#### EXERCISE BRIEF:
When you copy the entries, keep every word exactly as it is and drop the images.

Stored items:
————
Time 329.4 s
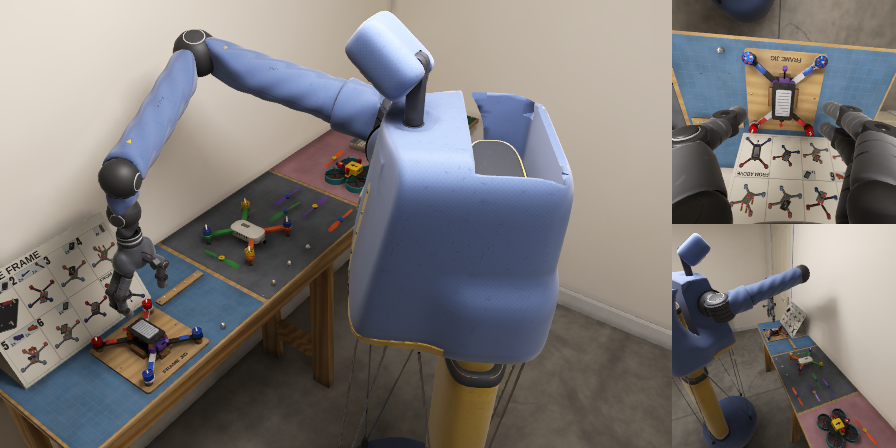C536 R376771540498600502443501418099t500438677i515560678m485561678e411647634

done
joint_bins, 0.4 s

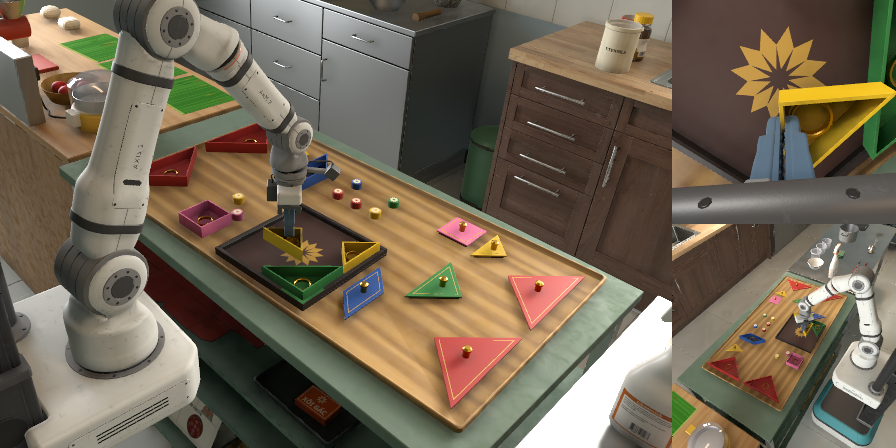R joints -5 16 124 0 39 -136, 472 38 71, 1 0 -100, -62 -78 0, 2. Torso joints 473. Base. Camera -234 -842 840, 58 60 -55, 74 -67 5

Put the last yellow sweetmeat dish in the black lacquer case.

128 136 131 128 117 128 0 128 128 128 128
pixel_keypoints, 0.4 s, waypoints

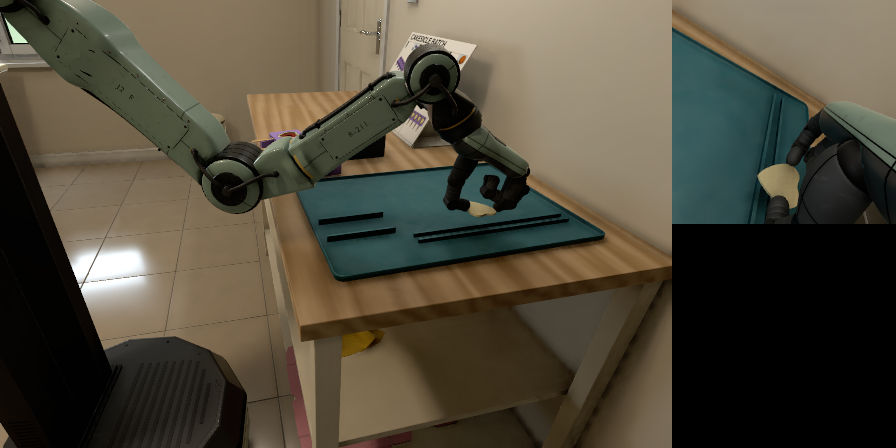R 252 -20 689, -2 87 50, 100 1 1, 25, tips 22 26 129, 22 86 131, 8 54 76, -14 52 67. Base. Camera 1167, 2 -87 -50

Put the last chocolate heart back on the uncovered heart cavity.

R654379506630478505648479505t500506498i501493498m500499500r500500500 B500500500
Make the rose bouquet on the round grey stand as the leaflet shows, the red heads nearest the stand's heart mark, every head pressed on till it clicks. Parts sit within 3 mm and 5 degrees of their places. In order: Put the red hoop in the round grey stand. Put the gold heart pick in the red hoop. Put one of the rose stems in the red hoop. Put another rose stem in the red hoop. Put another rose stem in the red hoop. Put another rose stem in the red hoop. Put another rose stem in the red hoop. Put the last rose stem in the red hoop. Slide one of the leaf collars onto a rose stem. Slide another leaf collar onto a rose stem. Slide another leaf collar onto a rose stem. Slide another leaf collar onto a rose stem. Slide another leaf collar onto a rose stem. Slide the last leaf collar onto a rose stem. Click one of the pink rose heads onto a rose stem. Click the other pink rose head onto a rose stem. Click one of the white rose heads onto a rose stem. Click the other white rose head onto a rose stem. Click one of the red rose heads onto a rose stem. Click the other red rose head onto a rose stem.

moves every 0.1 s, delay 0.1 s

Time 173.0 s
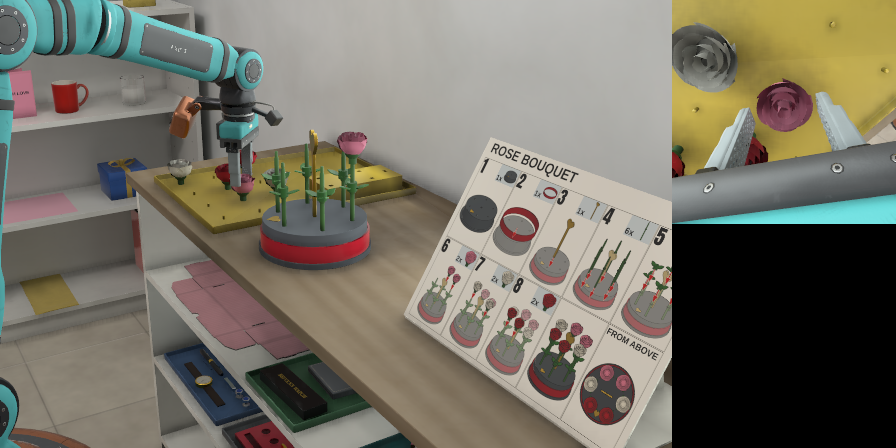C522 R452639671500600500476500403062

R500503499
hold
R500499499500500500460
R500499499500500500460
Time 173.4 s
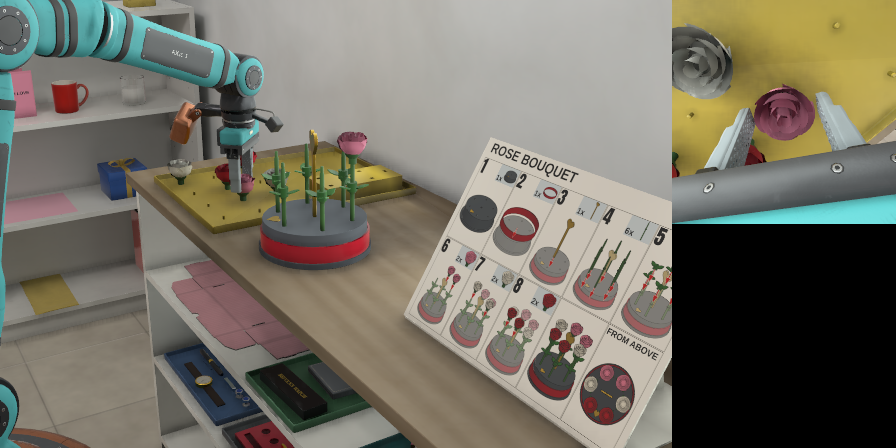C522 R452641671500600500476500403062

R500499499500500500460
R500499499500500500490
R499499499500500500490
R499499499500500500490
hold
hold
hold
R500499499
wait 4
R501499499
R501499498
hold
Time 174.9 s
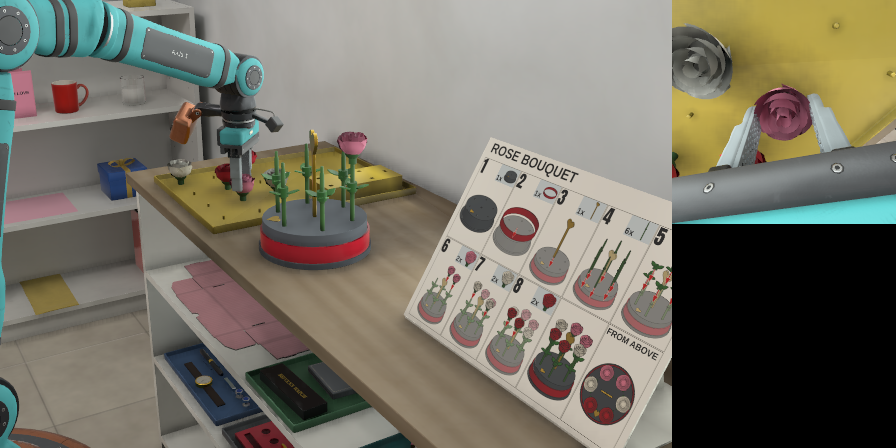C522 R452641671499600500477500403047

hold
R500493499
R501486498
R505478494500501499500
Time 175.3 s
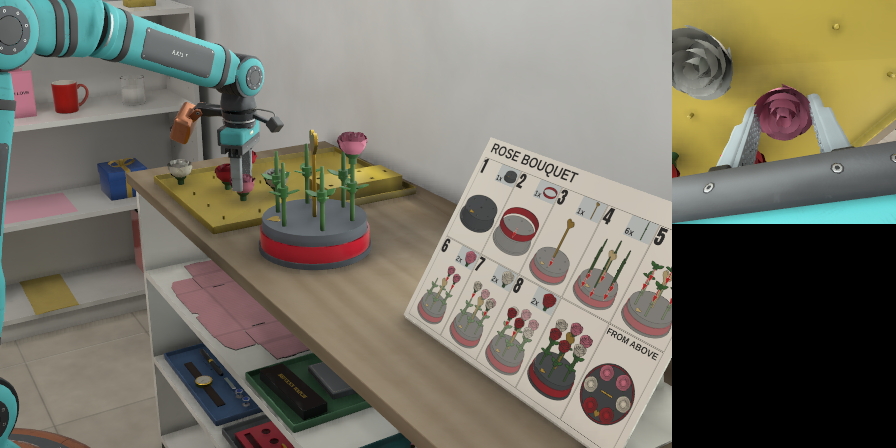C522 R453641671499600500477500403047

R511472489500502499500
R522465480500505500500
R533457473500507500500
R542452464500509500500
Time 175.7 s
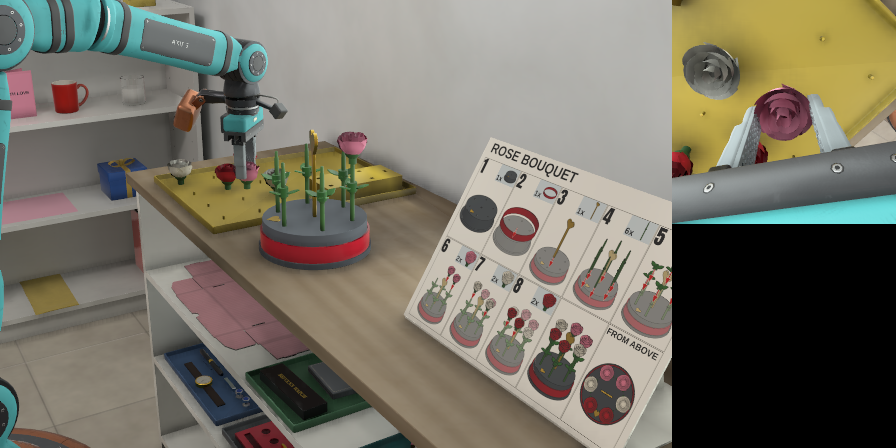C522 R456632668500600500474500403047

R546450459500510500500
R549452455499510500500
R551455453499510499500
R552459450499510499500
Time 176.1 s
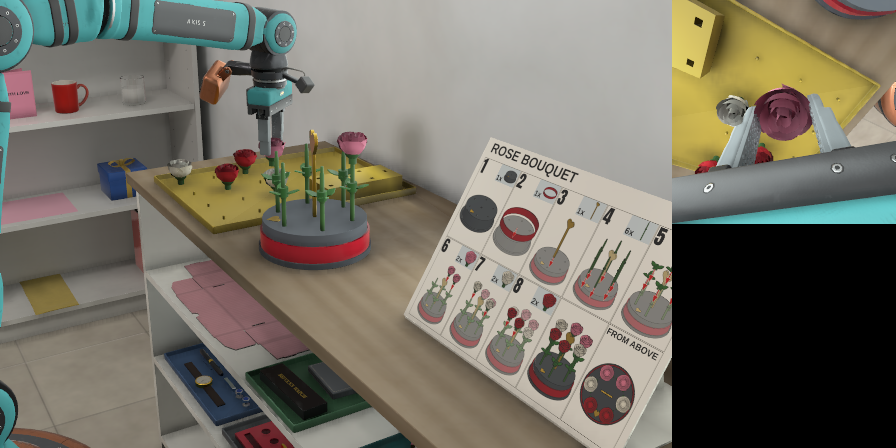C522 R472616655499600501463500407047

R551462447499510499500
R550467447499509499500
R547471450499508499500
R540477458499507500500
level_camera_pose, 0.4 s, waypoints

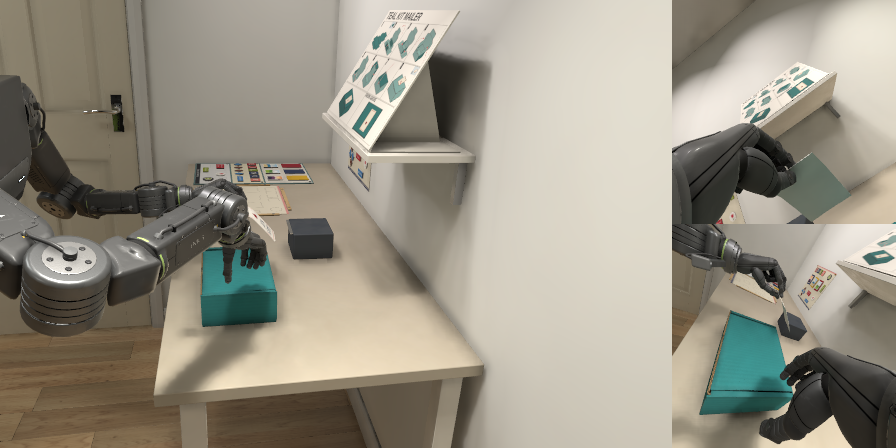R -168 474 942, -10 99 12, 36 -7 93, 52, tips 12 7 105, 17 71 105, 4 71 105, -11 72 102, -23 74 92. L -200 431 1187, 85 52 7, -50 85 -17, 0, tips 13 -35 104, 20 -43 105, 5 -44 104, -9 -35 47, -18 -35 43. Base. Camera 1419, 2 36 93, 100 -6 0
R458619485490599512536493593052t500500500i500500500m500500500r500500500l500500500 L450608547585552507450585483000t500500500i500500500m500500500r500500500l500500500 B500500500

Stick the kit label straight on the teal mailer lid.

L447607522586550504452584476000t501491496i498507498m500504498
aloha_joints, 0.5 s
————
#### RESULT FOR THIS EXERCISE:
Time 329.4 s
C536 R376771540498600502443501418099t500438677i515560678m485561678e411647634

done
joint_bins, 0.4 s

R joints -5 16 124 0 39 -136, 472 38 71, 1 0 -100, -62 -78 0, 2. Torso joints 473. Base. Camera -234 -842 840, 58 60 -55, 74 -67 5

Put the last yellow sweetmeat dish in the black lacquer case.

128 136 131 128 117 128 0 128 128 128 128
pixel_keypoints, 0.4 s, waypoints

R 252 -20 689, -2 87 50, 100 1 1, 25, tips 22 26 129, 22 86 131, 8 54 76, -14 52 67. Base. Camera 1167, 2 -87 -50

Put the last chocolate heart back on the uncovered heart cavity.

R654379506630478505648479505t500506498i501493498m500499500r500500500 B500500500
Make the rose bouquet on the round grey stand as the leaflet shows, the red heads nearest the stand's heart mark, every head pressed on till it clicks. Parts sit within 3 mm and 5 degrees of their places. In order: Put the red hoop in the round grey stand. Put the gold heart pick in the red hoop. Put one of the rose stems in the red hoop. Put another rose stem in the red hoop. Put another rose stem in the red hoop. Put another rose stem in the red hoop. Put another rose stem in the red hoop. Put the last rose stem in the red hoop. Slide one of the leaf collars onto a rose stem. Slide another leaf collar onto a rose stem. Slide another leaf collar onto a rose stem. Slide another leaf collar onto a rose stem. Slide another leaf collar onto a rose stem. Slide the last leaf collar onto a rose stem. Click one of the pink rose heads onto a rose stem. Click the other pink rose head onto a rose stem. Click one of the white rose heads onto a rose stem. Click the other white rose head onto a rose stem. Click one of the red rose heads onto a rose stem. Click the other red rose head onto a rose stem.

moves every 0.1 s, delay 0.1 s

Time 173.0 s
C522 R452639671500600500476500403062

R500503499
hold
R500499499500500500460
R500499499500500500460
Time 173.4 s
C522 R452641671500600500476500403062

R500499499500500500460
R500499499500500500490
R499499499500500500490
R499499499500500500490
hold
hold
hold
R500499499
wait 4
R501499499
R501499498
hold
Time 174.9 s
C522 R452641671499600500477500403047

hold
R500493499
R501486498
R505478494500501499500
Time 175.3 s
C522 R453641671499600500477500403047

R511472489500502499500
R522465480500505500500
R533457473500507500500
R542452464500509500500
Time 175.7 s
C522 R456632668500600500474500403047

R546450459500510500500
R549452455499510500500
R551455453499510499500
R552459450499510499500
Time 176.1 s
C522 R472616655499600501463500407047

R551462447499510499500
R550467447499509499500
R547471450499508499500
R540477458499507500500
level_camera_pose, 0.4 s, waypoints

R -168 474 942, -10 99 12, 36 -7 93, 52, tips 12 7 105, 17 71 105, 4 71 105, -11 72 102, -23 74 92. L -200 431 1187, 85 52 7, -50 85 -17, 0, tips 13 -35 104, 20 -43 105, 5 -44 104, -9 -35 47, -18 -35 43. Base. Camera 1419, 2 36 93, 100 -6 0
R458619485490599512536493593052t500500500i500500500m500500500r500500500l500500500 L450608547585552507450585483000t500500500i500500500m500500500r500500500l500500500 B500500500

Stick the kit label straight on the teal mailer lid.

L447607522586550504452584476000t501491496i498507498m500504498
aloha_joints, 0.5 s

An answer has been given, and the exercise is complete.